Edited by tomfromthenorth

I stand by my orginal comments. I think the entusiasium is great and I understand your desire to drive the car you want, it seemed like a lifetime between me passing and me being able to drive anything even half cool. I hate hatchbacks so I was really disinterested in the saxo's and 106s my friends had I'm still disinterested in the golfs and civics they progressed on to. However in reality time does pass quickly insurance does come down and being a student is for most people something they grow out of.

 

Video games are pretty good at showing the differences between different cars etc but seriously take it from me not real life. I can't lap the ring in 7 minutes in real life, you can't restart because you hit the Armco at 149mph and turbos don't explode, even if and when they do it doesn't cost you real money.

 

I'm not trying to be rude but an 18 year old in a 300bhp 180mph car is a disaster waiting to happen, by the law of averages you will do silly things we all have/ do at times. The difference is you won't have the experience to give yourself a fighting chance of correcting it, you won't have the experience to know when not to drive like a loon and when you do make a mistake which you likely will you will be going twice the speed of any of your friends making the same mistake.

 

Replacing a turbo will not cost you a few hundred quid, trust me. Replacing a turbo oil seal isn't a case of replacing the seal, it's a case of rebuilding a turbo and balancing it, you will end up doing them both because removing the engine took you 20 hours and you don't want to do that again, you will also end up changing a hose here and there because they are dead and it would be stupid not to. At which point £1k has disappeared, a few weekends and the oil and coolant haven't Coe out the budjet yet. It's an old sports car it WILL break, that's what happens it may not be tomorrow and it may not be next year it may not be something horrendous but it will happen.

 

I'm not trying to put you off but if I sit here as captin sensible at 29 years old and think back 10 years would I have been able to afford a 300zx and would I of been able to resist the temptation to stab the loud pedal and go tree climbing. Honest answer no. If you really want one buy one as a long term project time will pass quicker than you think and you will get a better car in the long run. Alternatively buy one drive it for six months every day then tell us how feel. I really do wish you best of luck but I'm surprised an insurance company will touch you.

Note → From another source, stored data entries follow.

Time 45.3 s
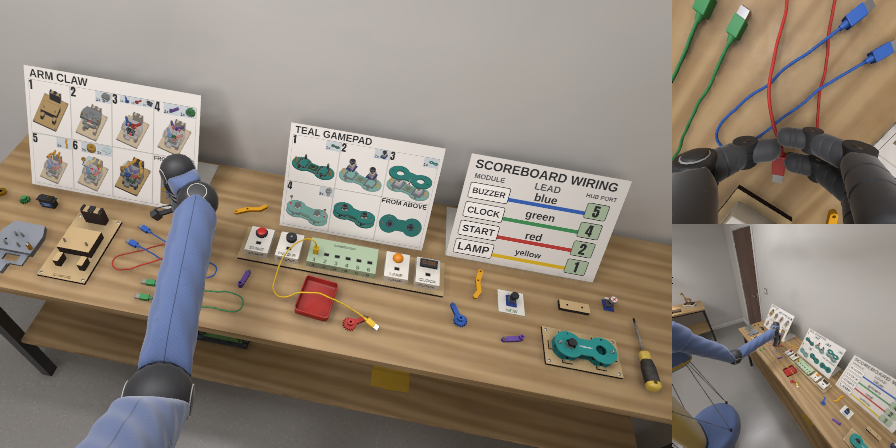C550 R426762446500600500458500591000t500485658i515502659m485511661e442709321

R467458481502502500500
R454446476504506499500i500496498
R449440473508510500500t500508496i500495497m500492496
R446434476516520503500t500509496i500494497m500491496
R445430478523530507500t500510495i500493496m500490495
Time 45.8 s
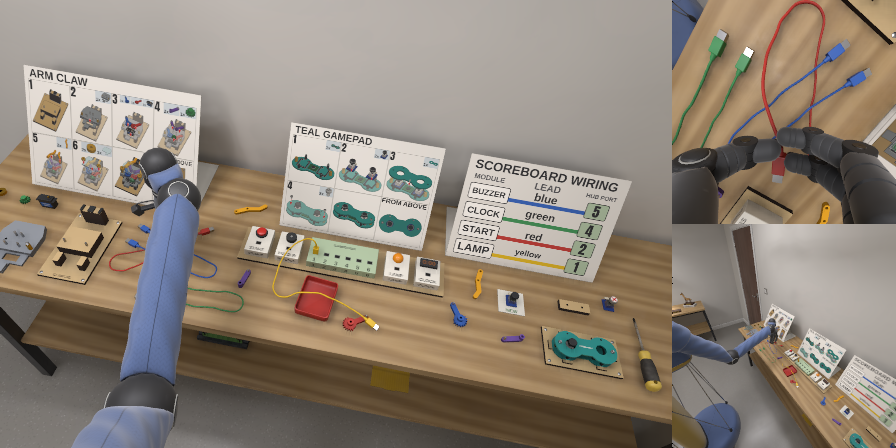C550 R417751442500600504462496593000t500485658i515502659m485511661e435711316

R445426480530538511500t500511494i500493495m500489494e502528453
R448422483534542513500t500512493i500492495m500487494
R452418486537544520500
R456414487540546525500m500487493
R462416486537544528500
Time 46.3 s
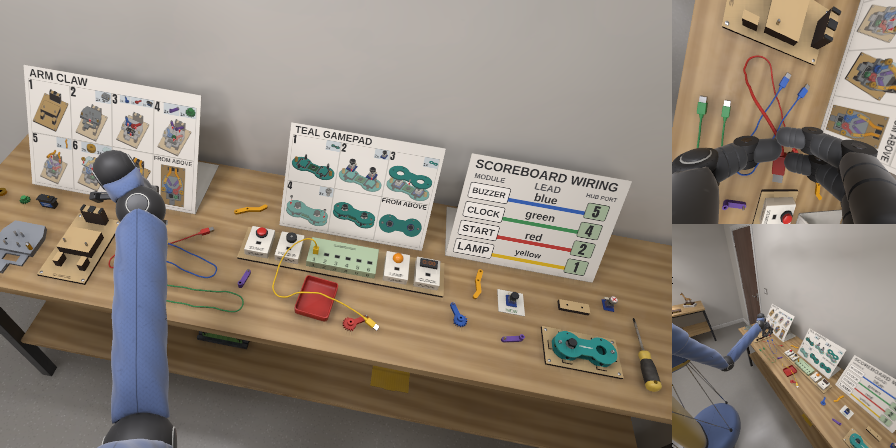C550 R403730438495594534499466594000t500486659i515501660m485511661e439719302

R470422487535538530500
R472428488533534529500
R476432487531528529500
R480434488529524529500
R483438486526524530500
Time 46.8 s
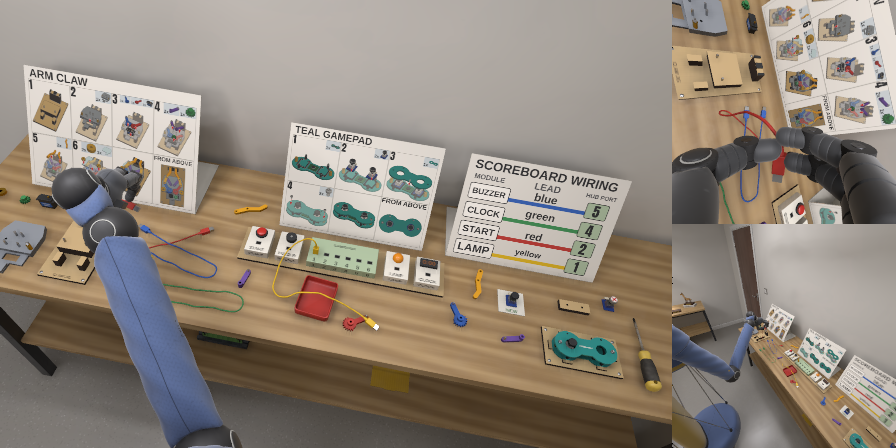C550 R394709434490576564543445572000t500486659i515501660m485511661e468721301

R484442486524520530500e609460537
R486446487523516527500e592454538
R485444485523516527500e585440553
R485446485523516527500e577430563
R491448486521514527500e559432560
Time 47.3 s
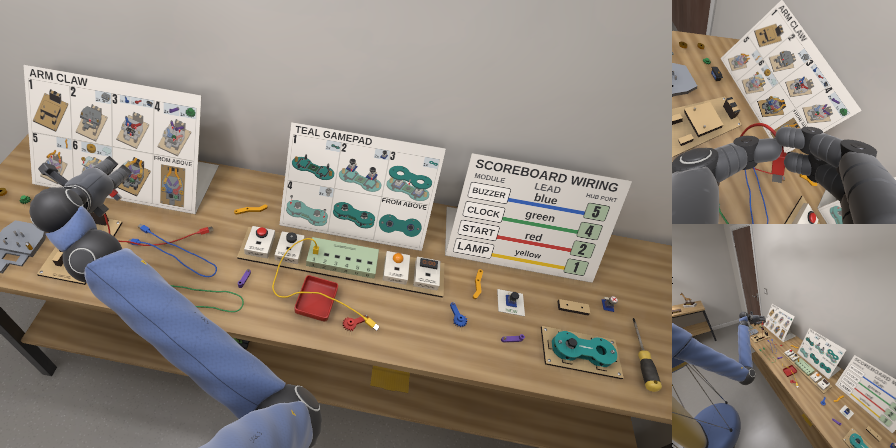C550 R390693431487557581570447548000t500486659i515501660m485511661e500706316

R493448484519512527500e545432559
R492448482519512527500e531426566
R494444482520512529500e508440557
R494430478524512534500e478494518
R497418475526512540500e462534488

Whatever you go for, you want it to be cheap and cheerful, however boring that sounds. First you need to learn roadcraft and there will be mistakes along the way, we've all been there.

Any car will be a revelation in terms of freedom.

 

Once you have some roadcraft, you then want to learn rwd... I'd go with an mx-5 personally

What sound advice from all!!!

 

At 18 I was driving a Morris Minor with girlfriend ended up in a field, the opposite side, facing the wrong direction!!!

Good thing about that? No oncoming traffic, no ditch, no lamp posts, no curbs, no road signs, no trees or hedgerows! BUT thats 40 odd years ago!

 

That aint going to happen today in 2014 as our roads are very much diferent now!

 

Every day I encounter bad drivers with bad driving habbits & I dont drive that far, drove my Z to the surgery (6 miles) & back. Not daily though.

 

I would go for MX5 great fun car too. Good luck whatever you decide to do.

  • Author

I've definitely been thinking about the MX-5 as well, but I was unsure as some of the early ones looked weak (sub-100hp). However, I spotted one going for about £1000 that gets like 120hp; has only 2 seats though, but any car with 2+2 would feel like 2 seats anyway.

  • Author

Yes, I am slightly obsessed with power - I just don't want a car that will struggle and sputter on the roads.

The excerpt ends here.